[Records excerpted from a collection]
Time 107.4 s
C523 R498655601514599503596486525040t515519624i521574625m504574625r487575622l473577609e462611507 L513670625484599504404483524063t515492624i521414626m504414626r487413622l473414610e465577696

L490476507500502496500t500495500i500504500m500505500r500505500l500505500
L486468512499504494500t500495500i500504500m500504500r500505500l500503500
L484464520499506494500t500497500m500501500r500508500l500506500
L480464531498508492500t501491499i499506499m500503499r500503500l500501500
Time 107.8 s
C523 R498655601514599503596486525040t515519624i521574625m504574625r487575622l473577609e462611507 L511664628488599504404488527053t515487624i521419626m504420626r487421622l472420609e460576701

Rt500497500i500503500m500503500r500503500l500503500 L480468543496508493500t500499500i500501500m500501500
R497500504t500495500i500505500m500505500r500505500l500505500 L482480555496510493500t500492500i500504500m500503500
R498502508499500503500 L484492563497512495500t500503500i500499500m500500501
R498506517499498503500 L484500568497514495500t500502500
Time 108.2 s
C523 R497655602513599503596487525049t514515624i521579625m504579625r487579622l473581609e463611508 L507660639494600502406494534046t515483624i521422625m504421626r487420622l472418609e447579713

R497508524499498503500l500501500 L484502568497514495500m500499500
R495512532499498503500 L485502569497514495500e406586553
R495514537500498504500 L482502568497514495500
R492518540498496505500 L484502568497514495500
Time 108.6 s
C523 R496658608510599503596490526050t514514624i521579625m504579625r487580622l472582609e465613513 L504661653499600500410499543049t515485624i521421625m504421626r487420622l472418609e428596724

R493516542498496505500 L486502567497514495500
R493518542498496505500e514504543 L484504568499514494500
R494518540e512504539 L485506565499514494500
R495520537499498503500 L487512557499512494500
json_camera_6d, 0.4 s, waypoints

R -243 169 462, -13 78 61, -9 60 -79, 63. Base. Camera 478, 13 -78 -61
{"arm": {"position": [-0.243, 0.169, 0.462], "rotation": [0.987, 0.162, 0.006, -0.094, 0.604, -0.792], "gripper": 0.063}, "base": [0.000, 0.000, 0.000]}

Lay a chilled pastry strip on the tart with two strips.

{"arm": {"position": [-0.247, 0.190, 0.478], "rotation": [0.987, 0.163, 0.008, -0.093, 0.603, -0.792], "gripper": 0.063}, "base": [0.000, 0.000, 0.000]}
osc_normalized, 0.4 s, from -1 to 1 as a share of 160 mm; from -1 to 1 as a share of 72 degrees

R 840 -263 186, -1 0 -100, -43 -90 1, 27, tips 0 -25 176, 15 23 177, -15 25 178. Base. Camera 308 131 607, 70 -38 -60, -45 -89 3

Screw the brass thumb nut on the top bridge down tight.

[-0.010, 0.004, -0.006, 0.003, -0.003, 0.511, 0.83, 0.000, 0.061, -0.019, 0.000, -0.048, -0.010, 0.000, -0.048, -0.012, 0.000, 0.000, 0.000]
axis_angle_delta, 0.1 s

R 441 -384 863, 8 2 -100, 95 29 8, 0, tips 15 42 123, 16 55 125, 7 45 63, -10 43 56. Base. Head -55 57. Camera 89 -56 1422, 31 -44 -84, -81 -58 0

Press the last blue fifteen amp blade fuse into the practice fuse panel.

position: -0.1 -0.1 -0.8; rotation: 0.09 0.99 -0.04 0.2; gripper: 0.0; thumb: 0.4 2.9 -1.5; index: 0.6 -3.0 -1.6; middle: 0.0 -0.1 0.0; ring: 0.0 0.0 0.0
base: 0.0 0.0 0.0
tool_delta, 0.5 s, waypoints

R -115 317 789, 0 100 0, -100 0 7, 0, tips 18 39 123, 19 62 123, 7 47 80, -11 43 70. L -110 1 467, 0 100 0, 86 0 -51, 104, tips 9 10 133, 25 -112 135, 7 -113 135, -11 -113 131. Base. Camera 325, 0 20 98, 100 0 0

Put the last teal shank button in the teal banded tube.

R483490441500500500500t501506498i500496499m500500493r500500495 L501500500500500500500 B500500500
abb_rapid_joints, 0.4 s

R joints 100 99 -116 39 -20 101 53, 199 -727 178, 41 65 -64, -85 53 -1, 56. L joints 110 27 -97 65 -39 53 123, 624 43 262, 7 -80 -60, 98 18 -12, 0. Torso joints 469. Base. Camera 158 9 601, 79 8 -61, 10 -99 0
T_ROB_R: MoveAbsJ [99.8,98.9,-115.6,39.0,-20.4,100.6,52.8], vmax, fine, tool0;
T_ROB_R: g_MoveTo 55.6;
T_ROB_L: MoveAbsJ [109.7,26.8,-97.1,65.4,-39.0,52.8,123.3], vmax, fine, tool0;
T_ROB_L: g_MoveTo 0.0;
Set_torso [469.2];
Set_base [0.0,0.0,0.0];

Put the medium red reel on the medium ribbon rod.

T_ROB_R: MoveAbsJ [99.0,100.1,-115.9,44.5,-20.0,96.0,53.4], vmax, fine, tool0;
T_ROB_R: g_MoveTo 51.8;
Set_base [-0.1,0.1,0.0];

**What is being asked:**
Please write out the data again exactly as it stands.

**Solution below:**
Time 107.4 s
C523 R498655601514599503596486525040t515519624i521574625m504574625r487575622l473577609e462611507 L513670625484599504404483524063t515492624i521414626m504414626r487413622l473414610e465577696

L490476507500502496500t500495500i500504500m500505500r500505500l500505500
L486468512499504494500t500495500i500504500m500504500r500505500l500503500
L484464520499506494500t500497500m500501500r500508500l500506500
L480464531498508492500t501491499i499506499m500503499r500503500l500501500
Time 107.8 s
C523 R498655601514599503596486525040t515519624i521574625m504574625r487575622l473577609e462611507 L511664628488599504404488527053t515487624i521419626m504420626r487421622l472420609e460576701

Rt500497500i500503500m500503500r500503500l500503500 L480468543496508493500t500499500i500501500m500501500
R497500504t500495500i500505500m500505500r500505500l500505500 L482480555496510493500t500492500i500504500m500503500
R498502508499500503500 L484492563497512495500t500503500i500499500m500500501
R498506517499498503500 L484500568497514495500t500502500
Time 108.2 s
C523 R497655602513599503596487525049t514515624i521579625m504579625r487579622l473581609e463611508 L507660639494600502406494534046t515483624i521422625m504421626r487420622l472418609e447579713

R497508524499498503500l500501500 L484502568497514495500m500499500
R495512532499498503500 L485502569497514495500e406586553
R495514537500498504500 L482502568497514495500
R492518540498496505500 L484502568497514495500
Time 108.6 s
C523 R496658608510599503596490526050t514514624i521579625m504579625r487580622l472582609e465613513 L504661653499600500410499543049t515485624i521421625m504421626r487420622l472418609e428596724

R493516542498496505500 L486502567497514495500
R493518542498496505500e514504543 L484504568499514494500
R494518540e512504539 L485506565499514494500
R495520537499498503500 L487512557499512494500
json_camera_6d, 0.4 s, waypoints

R -243 169 462, -13 78 61, -9 60 -79, 63. Base. Camera 478, 13 -78 -61
{"arm": {"position": [-0.243, 0.169, 0.462], "rotation": [0.987, 0.162, 0.006, -0.094, 0.604, -0.792], "gripper": 0.063}, "base": [0.000, 0.000, 0.000]}

Lay a chilled pastry strip on the tart with two strips.

{"arm": {"position": [-0.247, 0.190, 0.478], "rotation": [0.987, 0.163, 0.008, -0.093, 0.603, -0.792], "gripper": 0.063}, "base": [0.000, 0.000, 0.000]}
osc_normalized, 0.4 s, from -1 to 1 as a share of 160 mm; from -1 to 1 as a share of 72 degrees

R 840 -263 186, -1 0 -100, -43 -90 1, 27, tips 0 -25 176, 15 23 177, -15 25 178. Base. Camera 308 131 607, 70 -38 -60, -45 -89 3

Screw the brass thumb nut on the top bridge down tight.

[-0.010, 0.004, -0.006, 0.003, -0.003, 0.511, 0.83, 0.000, 0.061, -0.019, 0.000, -0.048, -0.010, 0.000, -0.048, -0.012, 0.000, 0.000, 0.000]
axis_angle_delta, 0.1 s

R 441 -384 863, 8 2 -100, 95 29 8, 0, tips 15 42 123, 16 55 125, 7 45 63, -10 43 56. Base. Head -55 57. Camera 89 -56 1422, 31 -44 -84, -81 -58 0

Press the last blue fifteen amp blade fuse into the practice fuse panel.

position: -0.1 -0.1 -0.8; rotation: 0.09 0.99 -0.04 0.2; gripper: 0.0; thumb: 0.4 2.9 -1.5; index: 0.6 -3.0 -1.6; middle: 0.0 -0.1 0.0; ring: 0.0 0.0 0.0
base: 0.0 0.0 0.0
tool_delta, 0.5 s, waypoints

R -115 317 789, 0 100 0, -100 0 7, 0, tips 18 39 123, 19 62 123, 7 47 80, -11 43 70. L -110 1 467, 0 100 0, 86 0 -51, 104, tips 9 10 133, 25 -112 135, 7 -113 135, -11 -113 131. Base. Camera 325, 0 20 98, 100 0 0

Put the last teal shank button in the teal banded tube.

R483490441500500500500t501506498i500496499m500500493r500500495 L501500500500500500500 B500500500
abb_rapid_joints, 0.4 s

R joints 100 99 -116 39 -20 101 53, 199 -727 178, 41 65 -64, -85 53 -1, 56. L joints 110 27 -97 65 -39 53 123, 624 43 262, 7 -80 -60, 98 18 -12, 0. Torso joints 469. Base. Camera 158 9 601, 79 8 -61, 10 -99 0
T_ROB_R: MoveAbsJ [99.8,98.9,-115.6,39.0,-20.4,100.6,52.8], vmax, fine, tool0;
T_ROB_R: g_MoveTo 55.6;
T_ROB_L: MoveAbsJ [109.7,26.8,-97.1,65.4,-39.0,52.8,123.3], vmax, fine, tool0;
T_ROB_L: g_MoveTo 0.0;
Set_torso [469.2];
Set_base [0.0,0.0,0.0];

Put the medium red reel on the medium ribbon rod.

T_ROB_R: MoveAbsJ [99.0,100.1,-115.9,44.5,-20.0,96.0,53.4], vmax, fine, tool0;
T_ROB_R: g_MoveTo 51.8;
Set_base [-0.1,0.1,0.0];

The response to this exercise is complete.